Há quem saiba isso a meu respeito: quando me confronto com um daqueles Torquemadas, que olham para a língua como algo de imutável e veem no novo Acordo Ortográfico um crime de lesa majestade, costumo dizer que, a tal respeito, nunca me enquadraria no mesmo lado da barricada que Vasco Graça Moura. Foi, de facto, por o ter visto na pele de D. Quixote disposto a investir contra os moinhos, que julgava ser o dos exércitos dos assassinos da língua, que comecei a escrever de acordo com a aproximação da fonética à sintaxe, eliminando as letras, que já não se pronunciam no seu verbalizar. Atual substitui-se a actual, mas facto continuou a ser facto, porque mantenho o c para distinguir a palavra do mero fato de vestir.

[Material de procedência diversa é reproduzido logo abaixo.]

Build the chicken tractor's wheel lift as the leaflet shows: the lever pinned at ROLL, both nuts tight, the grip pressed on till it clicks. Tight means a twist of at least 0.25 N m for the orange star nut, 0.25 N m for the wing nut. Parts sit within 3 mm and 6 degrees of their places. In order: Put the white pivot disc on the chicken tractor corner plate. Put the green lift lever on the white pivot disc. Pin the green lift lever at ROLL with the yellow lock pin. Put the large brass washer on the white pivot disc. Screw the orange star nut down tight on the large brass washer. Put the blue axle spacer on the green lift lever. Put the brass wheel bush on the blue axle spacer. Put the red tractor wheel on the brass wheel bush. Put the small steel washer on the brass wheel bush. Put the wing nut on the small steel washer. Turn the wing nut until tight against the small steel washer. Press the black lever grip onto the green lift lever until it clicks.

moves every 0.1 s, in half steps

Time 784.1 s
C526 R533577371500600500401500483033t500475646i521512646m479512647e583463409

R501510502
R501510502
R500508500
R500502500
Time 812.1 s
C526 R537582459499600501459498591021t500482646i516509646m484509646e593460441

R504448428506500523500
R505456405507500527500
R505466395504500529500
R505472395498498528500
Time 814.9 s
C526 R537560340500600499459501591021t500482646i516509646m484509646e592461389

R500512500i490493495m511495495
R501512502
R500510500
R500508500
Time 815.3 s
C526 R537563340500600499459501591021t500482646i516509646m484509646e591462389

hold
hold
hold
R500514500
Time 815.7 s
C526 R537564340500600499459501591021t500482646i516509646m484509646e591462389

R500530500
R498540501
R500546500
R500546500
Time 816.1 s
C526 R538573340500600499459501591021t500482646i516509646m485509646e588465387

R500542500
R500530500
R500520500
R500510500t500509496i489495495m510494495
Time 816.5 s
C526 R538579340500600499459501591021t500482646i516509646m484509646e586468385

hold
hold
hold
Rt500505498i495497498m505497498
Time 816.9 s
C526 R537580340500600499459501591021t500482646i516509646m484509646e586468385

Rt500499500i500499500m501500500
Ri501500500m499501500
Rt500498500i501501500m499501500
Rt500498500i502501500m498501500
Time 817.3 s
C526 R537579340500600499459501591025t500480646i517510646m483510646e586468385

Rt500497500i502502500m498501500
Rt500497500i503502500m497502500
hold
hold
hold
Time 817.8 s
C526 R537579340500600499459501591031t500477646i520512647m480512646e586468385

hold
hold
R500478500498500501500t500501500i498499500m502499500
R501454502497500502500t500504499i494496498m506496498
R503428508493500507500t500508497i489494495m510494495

Nem morto Vasco Graça Moura me passou a merecer outra opinião que não a de um pedante reacionário que, com Agustina, serviu de caução intelectual ao execrável cavaquismo. Mesmo reconhecendo-lhes o talento, a qualidade da escrita, o defenderem uma política, que tão gravosa se mostrou para o interesse da maioria dos portugueses, não os poupa de integrarem o meu índex pessoal.
Deixaram, porém, seguidores, que agora se amofinaram com o Ministro da Cultura, por dizer o óbvio numa entrevista: “Não considero que este Acordo Ortográfico seja perfeito e penso que há coisas suscetíveis de melhoria, mas sendo o que se utiliza oficialmente achei que seria hipócrita não o fazer. Isto sem criticar outras pessoas, até porque não tenho ideias tão fortes sobre ortografia como elas. O acordo não é o melhor possível mas está vigente e segui-o para horror e espanto de muitos amigos. Não porque lhe tenha um grande amor, mas porque para mim a ortografia é uma convenção e não considero que a anterior seja a maior das maravilhas. Tudo se pode aperfeiçoar, é a minha opinião. Enquanto estiver em vigor vou segui-lo e lamento os meus amigos que consideram isto uma traição. Há como que uma luta de religiões em torno do acordo, só que eu não tenho religião. Acredito que esta opção vá ser muito criticada, mas é assim.”
O que Luis Filipe Castro Mendes afirma, subscrevo-o na íntegra: não vejo no Acordo Ortográfico senão uma convenção, que sigo sem estados de alma. Quem a quiser cumprir, como é o meu caso, que o faça, quem nele se incomodar, só tem de escrever da forma que entender. Mas querer impor a quem quer que seja uma ortografia, só porque acha ser essa a mais pura, a mais genuína, mesmo não sendo a oficial, só pode ser vista como inerente a uma mente manifestamente inquisidora.